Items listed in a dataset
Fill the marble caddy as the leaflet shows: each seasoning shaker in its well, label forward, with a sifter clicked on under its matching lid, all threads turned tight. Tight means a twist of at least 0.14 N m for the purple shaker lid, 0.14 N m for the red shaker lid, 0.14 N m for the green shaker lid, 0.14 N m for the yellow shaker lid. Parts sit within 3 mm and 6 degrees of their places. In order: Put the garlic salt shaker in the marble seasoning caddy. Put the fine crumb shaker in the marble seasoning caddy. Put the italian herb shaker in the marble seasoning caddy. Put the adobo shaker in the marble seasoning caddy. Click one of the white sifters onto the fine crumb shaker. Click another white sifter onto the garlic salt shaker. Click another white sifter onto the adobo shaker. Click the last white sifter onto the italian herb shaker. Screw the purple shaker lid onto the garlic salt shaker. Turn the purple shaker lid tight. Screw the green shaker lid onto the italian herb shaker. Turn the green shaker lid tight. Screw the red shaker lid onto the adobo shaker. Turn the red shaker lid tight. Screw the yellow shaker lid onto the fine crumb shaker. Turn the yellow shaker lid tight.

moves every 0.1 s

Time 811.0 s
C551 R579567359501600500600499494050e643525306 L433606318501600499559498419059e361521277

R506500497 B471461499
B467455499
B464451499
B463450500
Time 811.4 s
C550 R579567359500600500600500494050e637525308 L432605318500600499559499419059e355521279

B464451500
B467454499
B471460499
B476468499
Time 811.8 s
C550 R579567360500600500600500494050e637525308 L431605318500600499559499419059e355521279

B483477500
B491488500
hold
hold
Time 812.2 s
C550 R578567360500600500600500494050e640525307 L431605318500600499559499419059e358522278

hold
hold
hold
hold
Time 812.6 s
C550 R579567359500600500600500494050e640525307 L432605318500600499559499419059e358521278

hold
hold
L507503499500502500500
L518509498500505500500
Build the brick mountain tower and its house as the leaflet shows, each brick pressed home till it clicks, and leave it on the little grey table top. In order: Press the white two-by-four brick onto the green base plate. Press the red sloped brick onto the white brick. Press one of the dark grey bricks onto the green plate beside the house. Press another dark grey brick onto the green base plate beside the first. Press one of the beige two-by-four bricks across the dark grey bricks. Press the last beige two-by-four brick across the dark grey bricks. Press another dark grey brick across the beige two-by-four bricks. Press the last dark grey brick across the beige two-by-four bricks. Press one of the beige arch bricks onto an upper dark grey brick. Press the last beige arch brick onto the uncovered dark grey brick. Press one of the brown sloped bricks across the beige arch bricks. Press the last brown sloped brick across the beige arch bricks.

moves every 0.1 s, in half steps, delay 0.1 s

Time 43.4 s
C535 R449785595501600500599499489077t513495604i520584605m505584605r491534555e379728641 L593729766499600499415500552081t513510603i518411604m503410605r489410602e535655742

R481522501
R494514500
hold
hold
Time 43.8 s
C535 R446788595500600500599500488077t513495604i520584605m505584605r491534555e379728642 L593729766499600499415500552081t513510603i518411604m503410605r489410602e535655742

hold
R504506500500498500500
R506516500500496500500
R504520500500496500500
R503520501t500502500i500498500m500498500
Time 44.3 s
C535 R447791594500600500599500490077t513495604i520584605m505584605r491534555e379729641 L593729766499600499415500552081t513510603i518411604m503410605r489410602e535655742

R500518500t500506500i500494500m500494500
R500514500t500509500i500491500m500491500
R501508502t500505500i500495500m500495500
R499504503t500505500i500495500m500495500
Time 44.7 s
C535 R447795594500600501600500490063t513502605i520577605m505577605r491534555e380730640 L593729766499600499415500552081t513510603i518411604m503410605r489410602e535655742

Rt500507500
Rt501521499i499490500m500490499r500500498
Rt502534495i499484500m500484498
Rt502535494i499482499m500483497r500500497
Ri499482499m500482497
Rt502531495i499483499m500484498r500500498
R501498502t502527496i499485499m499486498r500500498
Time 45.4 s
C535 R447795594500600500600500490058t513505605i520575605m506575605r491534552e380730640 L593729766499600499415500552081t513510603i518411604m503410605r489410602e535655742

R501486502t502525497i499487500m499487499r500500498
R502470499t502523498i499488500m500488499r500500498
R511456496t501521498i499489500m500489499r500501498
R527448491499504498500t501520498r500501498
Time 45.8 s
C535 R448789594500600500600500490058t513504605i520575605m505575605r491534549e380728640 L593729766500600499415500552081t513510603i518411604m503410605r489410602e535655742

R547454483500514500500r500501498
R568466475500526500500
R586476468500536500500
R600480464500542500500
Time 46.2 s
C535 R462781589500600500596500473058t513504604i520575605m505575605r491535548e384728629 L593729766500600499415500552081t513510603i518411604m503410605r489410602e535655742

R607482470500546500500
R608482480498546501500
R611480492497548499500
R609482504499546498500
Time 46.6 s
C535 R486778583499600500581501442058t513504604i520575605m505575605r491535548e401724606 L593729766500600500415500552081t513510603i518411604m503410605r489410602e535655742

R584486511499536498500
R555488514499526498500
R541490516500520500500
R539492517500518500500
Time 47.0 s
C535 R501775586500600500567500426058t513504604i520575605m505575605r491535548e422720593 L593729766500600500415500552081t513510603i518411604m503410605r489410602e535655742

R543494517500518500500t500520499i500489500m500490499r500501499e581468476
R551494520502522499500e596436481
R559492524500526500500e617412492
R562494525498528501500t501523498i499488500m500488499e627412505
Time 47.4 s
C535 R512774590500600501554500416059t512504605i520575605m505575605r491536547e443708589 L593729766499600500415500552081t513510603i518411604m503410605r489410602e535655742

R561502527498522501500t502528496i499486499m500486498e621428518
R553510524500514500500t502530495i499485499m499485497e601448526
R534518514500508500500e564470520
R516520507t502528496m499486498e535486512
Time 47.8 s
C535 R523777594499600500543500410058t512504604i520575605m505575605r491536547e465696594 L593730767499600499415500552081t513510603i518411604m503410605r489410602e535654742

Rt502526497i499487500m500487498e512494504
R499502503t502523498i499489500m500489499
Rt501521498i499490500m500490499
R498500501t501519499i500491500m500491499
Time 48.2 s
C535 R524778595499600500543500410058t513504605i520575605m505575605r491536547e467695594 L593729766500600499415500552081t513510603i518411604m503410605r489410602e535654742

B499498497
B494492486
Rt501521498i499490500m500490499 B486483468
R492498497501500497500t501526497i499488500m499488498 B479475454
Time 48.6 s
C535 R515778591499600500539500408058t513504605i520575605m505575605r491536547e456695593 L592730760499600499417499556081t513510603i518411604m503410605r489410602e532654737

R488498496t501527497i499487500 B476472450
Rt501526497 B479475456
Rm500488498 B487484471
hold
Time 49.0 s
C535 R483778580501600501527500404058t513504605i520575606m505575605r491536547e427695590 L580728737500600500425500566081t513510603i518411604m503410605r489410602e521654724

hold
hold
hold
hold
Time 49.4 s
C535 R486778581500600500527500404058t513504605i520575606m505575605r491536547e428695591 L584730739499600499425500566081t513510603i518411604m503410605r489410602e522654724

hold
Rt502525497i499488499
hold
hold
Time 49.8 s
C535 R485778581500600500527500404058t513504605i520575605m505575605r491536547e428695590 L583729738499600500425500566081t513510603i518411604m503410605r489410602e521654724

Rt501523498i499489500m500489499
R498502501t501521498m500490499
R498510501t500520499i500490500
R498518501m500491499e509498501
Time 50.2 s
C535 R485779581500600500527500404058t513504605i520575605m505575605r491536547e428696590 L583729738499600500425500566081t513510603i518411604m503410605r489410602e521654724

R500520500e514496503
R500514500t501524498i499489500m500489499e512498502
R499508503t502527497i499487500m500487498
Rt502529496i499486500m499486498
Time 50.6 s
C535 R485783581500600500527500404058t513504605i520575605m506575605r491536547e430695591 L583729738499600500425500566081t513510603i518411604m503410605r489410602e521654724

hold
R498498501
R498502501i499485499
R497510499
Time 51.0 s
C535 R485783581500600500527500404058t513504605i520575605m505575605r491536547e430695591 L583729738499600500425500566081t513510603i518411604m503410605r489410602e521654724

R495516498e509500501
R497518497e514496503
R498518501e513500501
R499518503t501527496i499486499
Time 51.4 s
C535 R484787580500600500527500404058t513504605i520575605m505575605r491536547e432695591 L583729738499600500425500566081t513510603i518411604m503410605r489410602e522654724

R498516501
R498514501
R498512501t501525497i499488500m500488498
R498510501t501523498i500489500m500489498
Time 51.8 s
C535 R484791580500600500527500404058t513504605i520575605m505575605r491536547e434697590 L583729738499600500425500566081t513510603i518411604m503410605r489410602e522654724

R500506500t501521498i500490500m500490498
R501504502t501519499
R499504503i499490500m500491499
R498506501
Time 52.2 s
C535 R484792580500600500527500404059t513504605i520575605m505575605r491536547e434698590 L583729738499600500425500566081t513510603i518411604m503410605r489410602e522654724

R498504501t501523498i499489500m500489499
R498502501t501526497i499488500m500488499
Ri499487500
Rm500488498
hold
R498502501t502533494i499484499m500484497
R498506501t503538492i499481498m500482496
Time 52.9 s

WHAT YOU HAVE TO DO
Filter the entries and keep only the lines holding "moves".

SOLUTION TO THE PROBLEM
moves every 0.1 s
moves every 0.1 s, in half steps, delay 0.1 s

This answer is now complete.